Why *beta* instead of some other distribution?  What other choices 
are there?  What are criteria we might apply?

------------------------------------------------------------------

ASYMPTOTICALLY it really doesn't matter what we choose, so long as
pi(theta)>0 everywhere in the region; the Bernstein/von Mises
("Bayesian central limit") theorem gives conditions under which the
posterior distribution of theta given n iid observations x1...xn
will be asymptotically Normal, mean theta-hat, with covariance the
inverse of the information matrix, (n I(theta))^-1.

The real interest lies with smaller samples, and in the transition
from tiny to moderately large samples.

-------------------------------------------------------------------

An easy option: CONJUGATE PRIORS

-------------

In a natural exponential family, the likelihood for a sample of 
size n is

                         eta * T(x)  -  n A(eta)
        f(x | eta)  =  e                           * h(x)

where $eta\in\cE\subset \bbR^q$ is the 'natural parameter', where
$T(x) \equiv \sum T(x_j)$ is the 'natural sufficient statistic',
and where $A(\eta)$ is the normalizing constant; $h(x)$ is irrelevent.

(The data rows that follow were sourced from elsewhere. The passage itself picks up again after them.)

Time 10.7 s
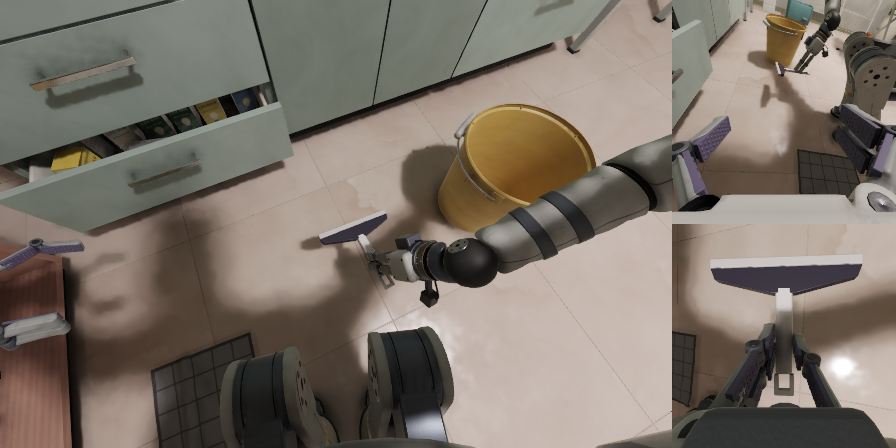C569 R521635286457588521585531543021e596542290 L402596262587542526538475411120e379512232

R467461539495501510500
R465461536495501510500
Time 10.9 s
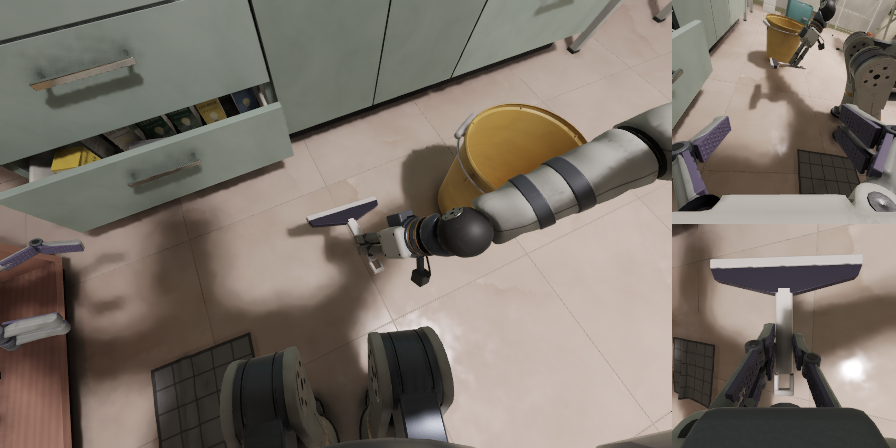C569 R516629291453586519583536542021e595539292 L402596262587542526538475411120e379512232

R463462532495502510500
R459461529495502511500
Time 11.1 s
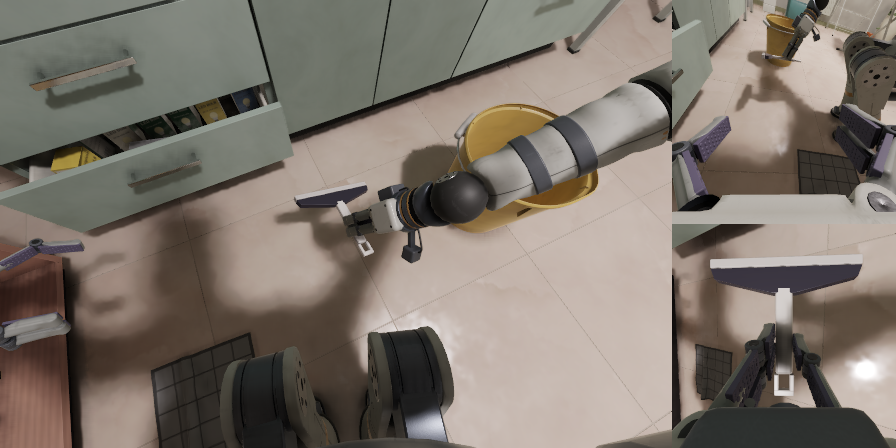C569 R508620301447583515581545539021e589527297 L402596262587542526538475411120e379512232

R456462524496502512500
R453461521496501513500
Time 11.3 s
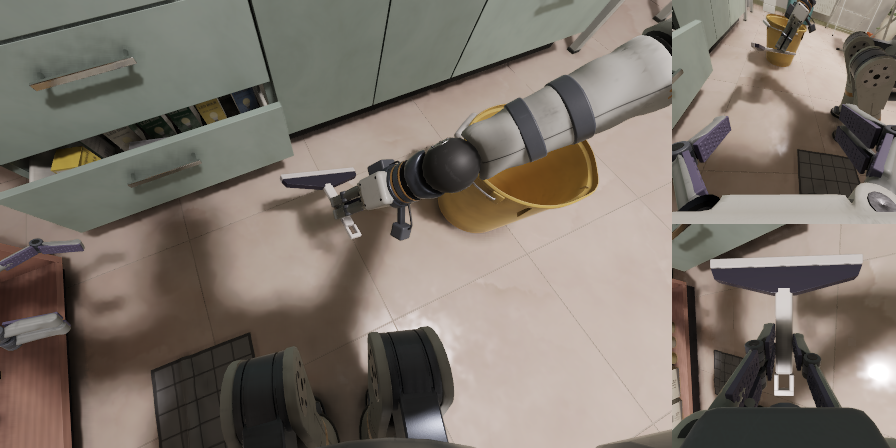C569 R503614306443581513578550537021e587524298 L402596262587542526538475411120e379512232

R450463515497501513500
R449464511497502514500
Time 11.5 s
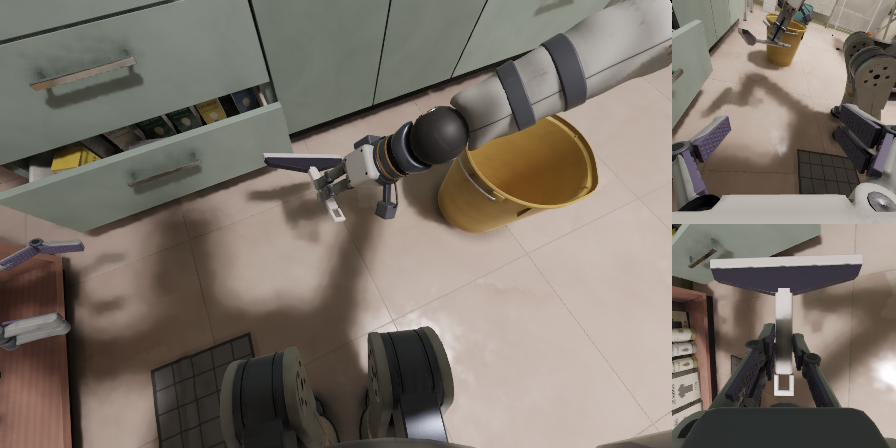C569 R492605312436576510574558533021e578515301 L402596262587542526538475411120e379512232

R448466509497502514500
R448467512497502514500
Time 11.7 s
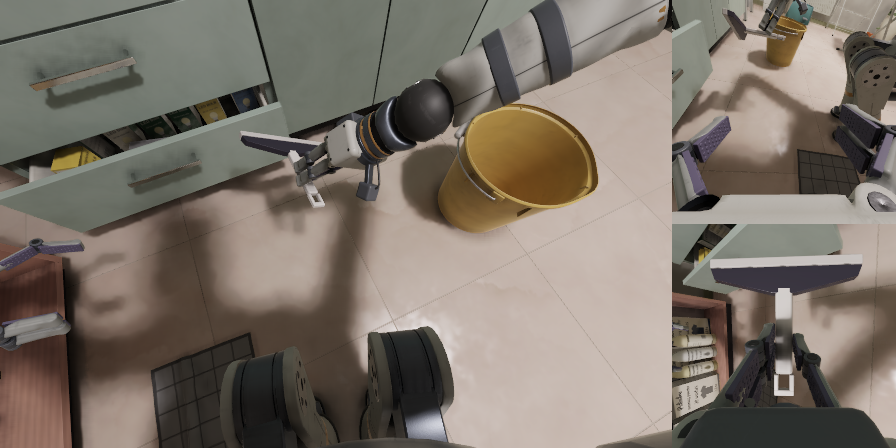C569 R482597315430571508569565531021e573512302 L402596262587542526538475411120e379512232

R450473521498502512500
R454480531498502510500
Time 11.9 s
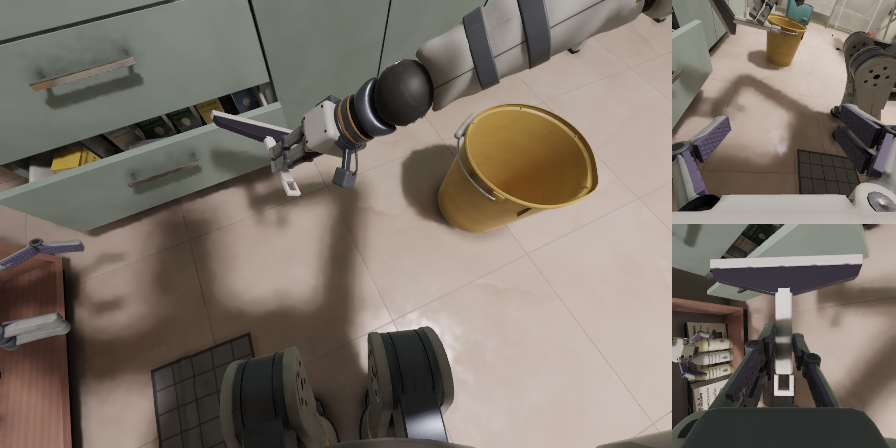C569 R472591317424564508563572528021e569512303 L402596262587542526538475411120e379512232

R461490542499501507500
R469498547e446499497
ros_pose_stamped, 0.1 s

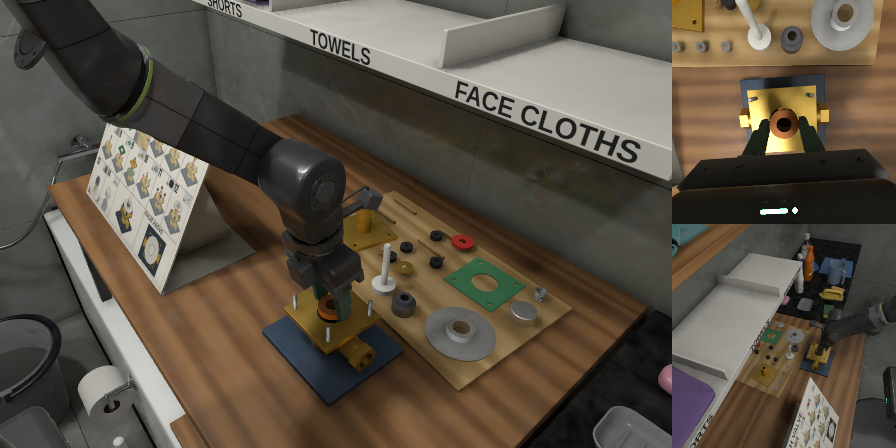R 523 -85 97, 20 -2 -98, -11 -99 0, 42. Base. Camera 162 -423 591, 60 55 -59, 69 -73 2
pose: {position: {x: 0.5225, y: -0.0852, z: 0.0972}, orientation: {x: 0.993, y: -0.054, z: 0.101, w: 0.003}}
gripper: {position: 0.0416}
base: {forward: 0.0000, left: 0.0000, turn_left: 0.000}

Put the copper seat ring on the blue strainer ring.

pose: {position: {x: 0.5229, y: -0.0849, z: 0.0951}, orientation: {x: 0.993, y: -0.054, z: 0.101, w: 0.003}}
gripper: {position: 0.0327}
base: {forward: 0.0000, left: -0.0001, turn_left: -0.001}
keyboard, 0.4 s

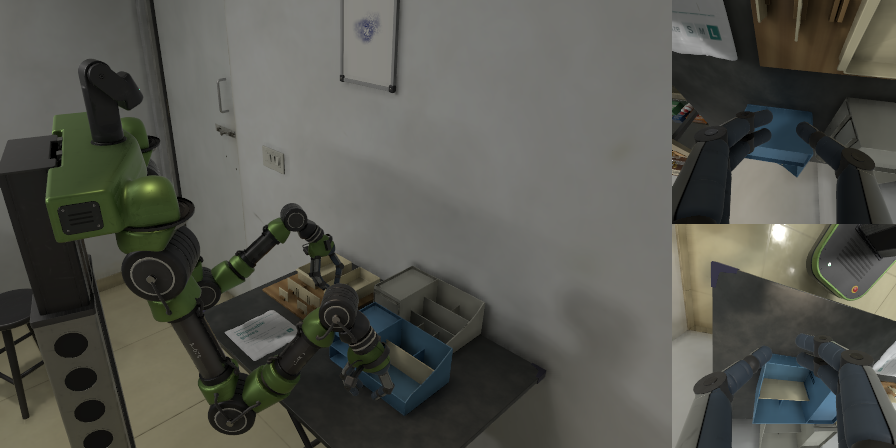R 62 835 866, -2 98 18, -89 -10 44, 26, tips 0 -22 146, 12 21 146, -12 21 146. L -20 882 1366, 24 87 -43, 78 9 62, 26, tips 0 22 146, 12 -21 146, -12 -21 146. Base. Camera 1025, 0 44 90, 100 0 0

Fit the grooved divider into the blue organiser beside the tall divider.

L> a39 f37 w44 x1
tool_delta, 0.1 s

For any q-dimensional vector $s\in\bbR^q$ and number $n_0$, consider
the prior distribution
                              eta * s - m A(eta)
       \pi(\eta|m,s) =  c(s) e                         ;

with this prior, the posterior distribution would be proportional to
                           \eta * [s + T(x)] - (m+n) A(\eta)
       \pi(\eta|X,\eta) ~ e                                     ,

of the exact same form with now m^* = m+n, s^* = s+T(x).  If the family
$\pi(\eta|m,s)$ is nice enough, this will lead to closed-form solutions
for Bayesian posterior expectations, probabilities, etc.

Warning:  just because it's easy doesn't mean it's a good idea...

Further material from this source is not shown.